Critique manga #198 – Dog End tome 2, Moriarty tome 3, Fool’s Paradise tome 2

Copie de titre manga

Débutons cette semaine avec trois mangas de la collection « Dark » des éditions KANA. De plus, ce sont toutes des séries lancées durant l’année 2018, et qui promettaient déjà avec seulement un ou deux tomes des lectures très efficaces. Le petit thriller sur fond de mafia Dog End offre un tome 2 plus abouti, tandis que le tome 3 de Moriarty prouve encore ses qualités avec le personnage de Louis plus présent.

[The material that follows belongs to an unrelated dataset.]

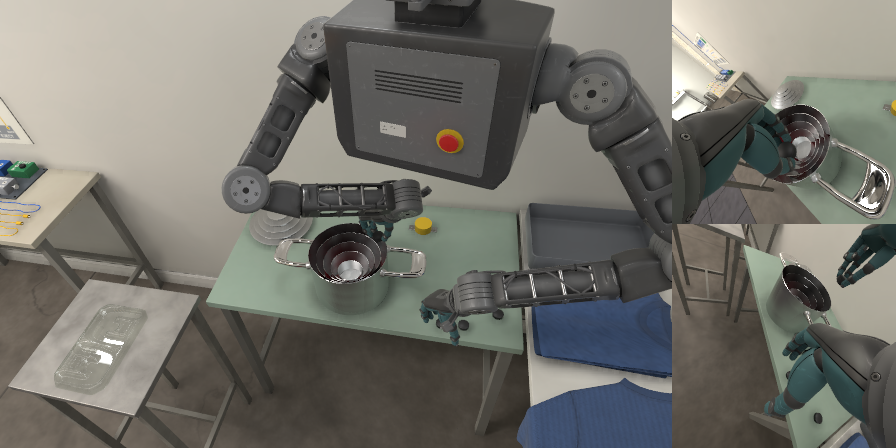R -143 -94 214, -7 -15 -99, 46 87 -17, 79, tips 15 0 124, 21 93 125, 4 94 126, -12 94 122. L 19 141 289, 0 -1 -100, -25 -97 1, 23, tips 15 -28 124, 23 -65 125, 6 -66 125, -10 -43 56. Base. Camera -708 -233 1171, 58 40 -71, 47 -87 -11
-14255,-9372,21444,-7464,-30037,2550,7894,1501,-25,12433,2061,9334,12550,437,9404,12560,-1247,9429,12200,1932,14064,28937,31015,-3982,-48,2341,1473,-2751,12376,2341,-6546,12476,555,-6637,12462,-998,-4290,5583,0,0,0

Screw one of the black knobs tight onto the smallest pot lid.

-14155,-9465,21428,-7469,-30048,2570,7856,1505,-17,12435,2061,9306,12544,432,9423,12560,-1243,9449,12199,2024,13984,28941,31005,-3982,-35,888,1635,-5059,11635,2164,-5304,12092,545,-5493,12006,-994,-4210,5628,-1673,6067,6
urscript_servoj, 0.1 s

Et enfin, Fool’s Paradise voit sa super-idol manipuler la société japonaise avec ses fans prêts au pire pour prouver leur dévotion. 

 

kanadargaudsuisse


Disponible dans la collection Dark Kana aux éditions KANA ou sur Amazon | Également disponible en numérique sur izneo | LIRE MON AVIS SUR LE TOME 1 | LIRE LE CHAPITRE 1 | VOIR LE TRAILER NON CENSURÉ | Le tome 1 est disponible au prix de lancement 5.95€ jusqu’au 31/12/18

En octobre dernier, l’éditeur Dark Kana lançait une nouvelle série, Dog End, dans sa collection Dark Kana. Scénarisé et dessiné par YURIKAWA, le tome 1 nous laissait sur une bonne impression. Le récit démarrait assez vite, avec une ambiance proche du film Leon de Luc Besson. Une jeune fille de 14 ans héritière d’une grande fortune qui devient la cible de mafieux mais pas que. Ce point sera confirmé dans ce tome 2, où l’on découvre que ses “frères et sœurs” cherchent à l’éliminer. Afin d’assurer sa sécurité, Mana Jingu peut compter sur l’inspecteur très droit dans ses bottes Hatori, assisté par l’ex-assassin de renom Wakatsuki alias Black Dog. Les premières pages reprennent directement en plein combat entre eux et les deux jeunes femmes qui faisaient une entrée très remarquée. Après quelques pages d’action et de l’empoissonnement de Hatori, le mangaka décide de mettre en avant Wakatsuki et Mana Jingu. Ensemble ils vont tenter de découvrir un antidote afin de sauver Hatori. Ce choix permet de mettre en avant la personnalité et le caractère de Mana, qui était complètement transparente dans le premier tome. Pour trouver l’antidote, Wakatsuki demande à son ami Koryuta, propriétaire d’un café mais aussi à la tête d’un petit réseau lui permettant de rendre service aux gens qu’il estime de confiance (bon faudra aller faire une “petite course” pour lui sinon il n’hésitera pas à vous tuer).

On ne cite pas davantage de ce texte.